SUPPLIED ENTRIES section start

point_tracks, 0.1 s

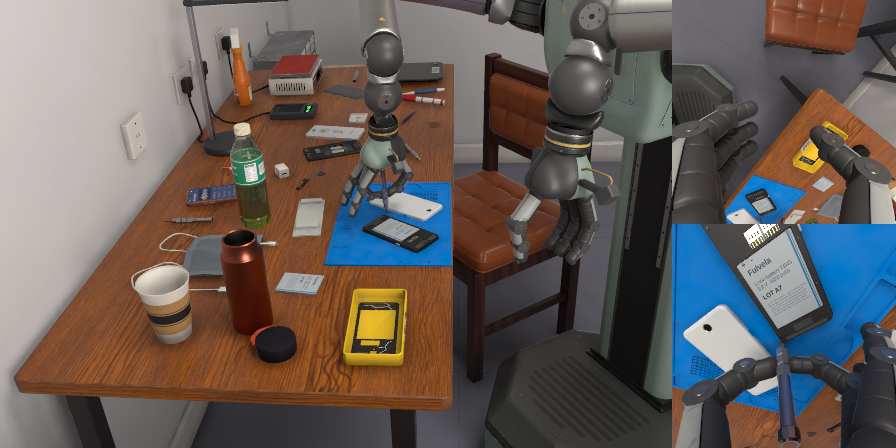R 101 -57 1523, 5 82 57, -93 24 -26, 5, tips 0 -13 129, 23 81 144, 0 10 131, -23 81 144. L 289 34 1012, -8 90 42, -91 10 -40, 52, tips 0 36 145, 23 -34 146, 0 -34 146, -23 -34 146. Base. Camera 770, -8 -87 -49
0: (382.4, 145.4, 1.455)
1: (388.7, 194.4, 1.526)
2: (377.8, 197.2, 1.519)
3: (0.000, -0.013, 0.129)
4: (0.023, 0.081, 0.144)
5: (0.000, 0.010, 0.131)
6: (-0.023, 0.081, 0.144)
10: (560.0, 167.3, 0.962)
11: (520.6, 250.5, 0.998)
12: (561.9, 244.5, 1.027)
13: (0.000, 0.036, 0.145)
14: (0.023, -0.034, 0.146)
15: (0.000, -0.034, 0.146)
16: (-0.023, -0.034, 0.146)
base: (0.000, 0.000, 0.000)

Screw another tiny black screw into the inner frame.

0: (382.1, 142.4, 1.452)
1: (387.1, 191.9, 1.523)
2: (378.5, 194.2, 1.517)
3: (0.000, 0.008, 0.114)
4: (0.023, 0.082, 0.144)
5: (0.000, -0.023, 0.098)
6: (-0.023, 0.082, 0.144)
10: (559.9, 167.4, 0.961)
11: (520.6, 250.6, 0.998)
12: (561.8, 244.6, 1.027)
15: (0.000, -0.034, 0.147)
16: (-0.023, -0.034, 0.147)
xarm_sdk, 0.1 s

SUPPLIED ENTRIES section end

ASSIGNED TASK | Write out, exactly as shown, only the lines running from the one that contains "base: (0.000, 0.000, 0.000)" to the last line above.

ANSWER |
base: (0.000, 0.000, 0.000)

Screw another tiny black screw into the inner frame.

0: (382.1, 142.4, 1.452)
1: (387.1, 191.9, 1.523)
2: (378.5, 194.2, 1.517)
3: (0.000, 0.008, 0.114)
4: (0.023, 0.082, 0.144)
5: (0.000, -0.023, 0.098)
6: (-0.023, 0.082, 0.144)
10: (559.9, 167.4, 0.961)
11: (520.6, 250.6, 0.998)
12: (561.8, 244.6, 1.027)
15: (0.000, -0.034, 0.147)
16: (-0.023, -0.034, 0.147)
xarm_sdk, 0.1 s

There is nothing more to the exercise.